It honoured John C. Calhoun (1782-1850), an American statesman who held various posts over his long career, including that of Vice President. One constant in Calhoun’s work was support for the interests of the South and slavery. And he was a very effective advocate. It was Calhoun who developed the theories about “states’ rights” — which mostly meant the right to maintain slavery — that were foundational to the secessionist movement. Calhoun died years before the Confederacy formed but he contributed at least as much to its cause as Robert E. Lee.
By 2015, an intense campaign to strip Calhoun’s name from the college was underway. When Yale initially decided flatly against changing the name, pressure mounted. In response, Yale struck a committee whose job was explicitly not to settle the issue at hand. Instead, the committee was instructed to develop principles that should guide the university when other committees made decisions like these.

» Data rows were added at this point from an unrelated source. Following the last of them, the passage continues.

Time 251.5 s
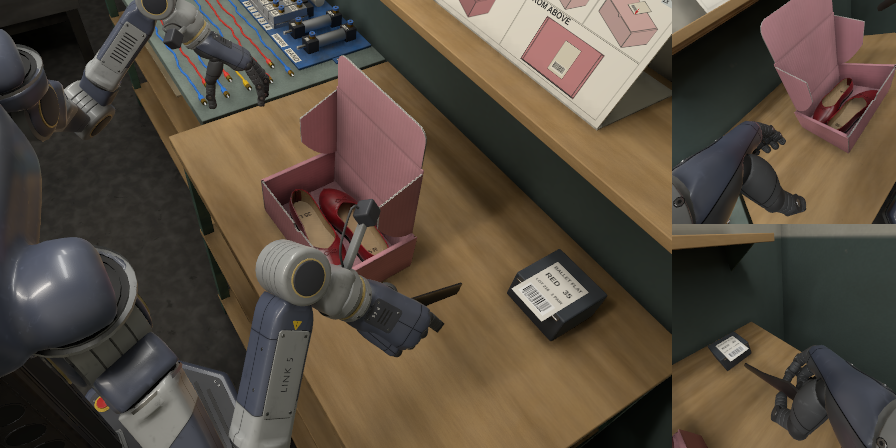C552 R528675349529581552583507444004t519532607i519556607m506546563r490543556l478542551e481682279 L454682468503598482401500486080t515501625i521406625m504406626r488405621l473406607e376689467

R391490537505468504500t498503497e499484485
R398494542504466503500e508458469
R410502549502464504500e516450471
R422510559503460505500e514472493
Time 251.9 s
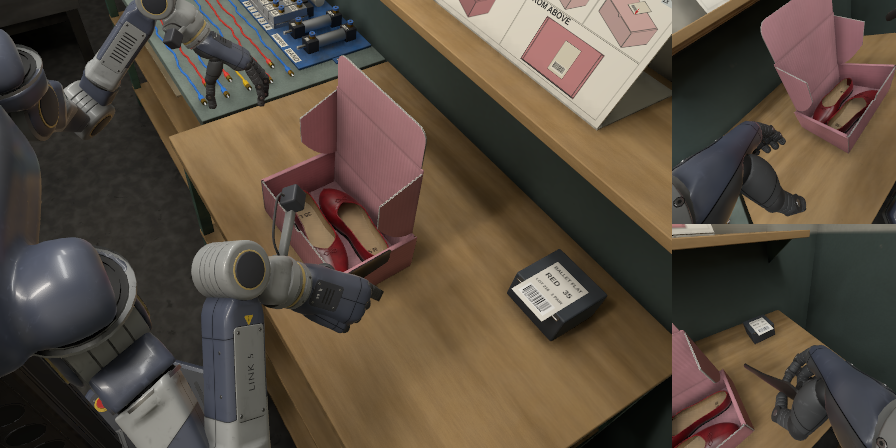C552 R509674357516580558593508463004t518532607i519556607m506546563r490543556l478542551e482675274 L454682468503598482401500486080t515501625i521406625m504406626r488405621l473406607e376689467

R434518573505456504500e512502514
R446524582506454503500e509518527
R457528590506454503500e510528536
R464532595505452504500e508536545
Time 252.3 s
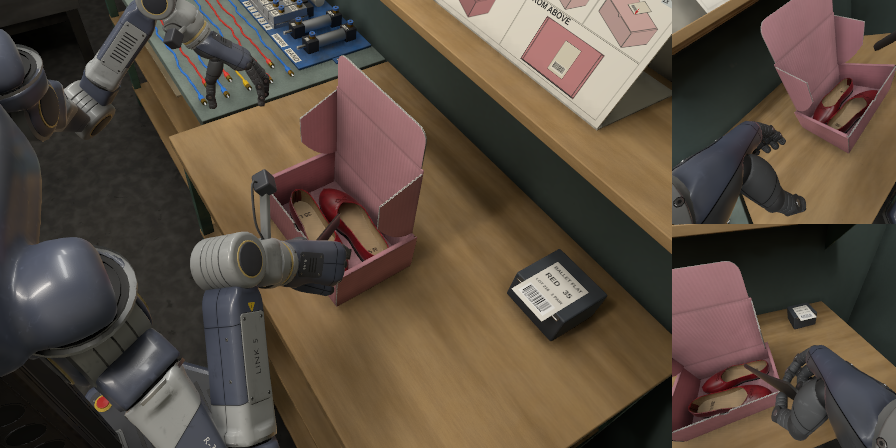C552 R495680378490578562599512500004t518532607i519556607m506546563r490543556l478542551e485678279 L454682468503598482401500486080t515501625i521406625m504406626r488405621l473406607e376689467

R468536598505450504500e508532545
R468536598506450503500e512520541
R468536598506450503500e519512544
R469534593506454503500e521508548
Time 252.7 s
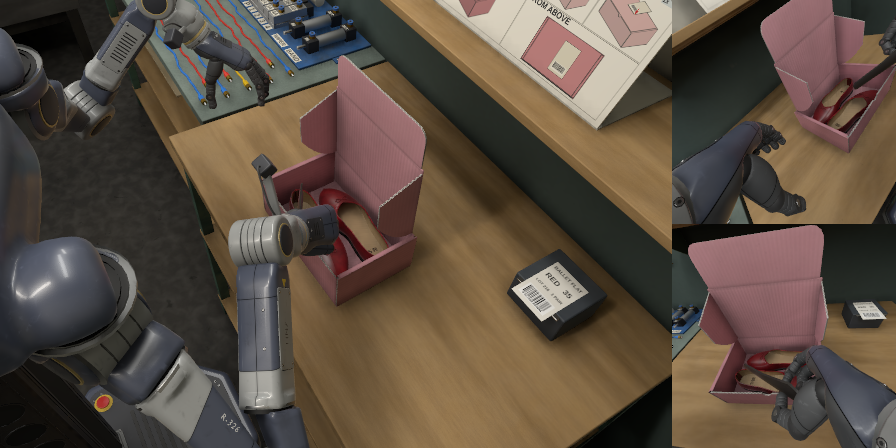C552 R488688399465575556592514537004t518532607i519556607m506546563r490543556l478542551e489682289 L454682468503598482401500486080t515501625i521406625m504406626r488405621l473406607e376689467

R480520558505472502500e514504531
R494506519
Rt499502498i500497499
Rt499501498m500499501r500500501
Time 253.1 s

Normally, a committee to study how to make a decision is nothing more than a delaying tactic. And given the circumstances under which this committee was struck, well, it certainly looks like a dodge. But a funny thing happened: Whatever their intentions, Yale’s administrators hit on exactly the right process.
By removing the case at hand from the deliberations, Yale gave the committee space to think much more deeply about the role of institutional honours. There would be no decision-based evidence making.
Historians and other scholars were appointed to the committee, along with alumni and students. Extensive consultations and research were conducted. And the committee delivered a report that is one of the most thoughtful on the subject I have ever come across.
I’ll give a quick summary here, but remember this doesn’t do it justice. If you’re interested in the subject, you really should read the whole thing, which is excellent.
At the outset, the report notes:
A university’s ongoing obligation is to navigate change without effacing the past. The imperative in addressing renaming questions is that the University align any building name change with the mission of the University, with its deep history, and with its promising future.
Past, present, future. That’s a textbook-worthy illustration of “thinking in time,” as Ernest May and Richard Neustadt defined it — “an almost constant oscillation from present to future to past and back.” It’s also right there in the mission statement of this newsletter. So, yeah, I love that.
A posture of humility points the inquiry in the right direction. At a university as old as this one, those who occupy the campus today are stewards of an intergenerational project. Hubris in undoing past decisions encourages future generations to disrespect the choices of the current generation.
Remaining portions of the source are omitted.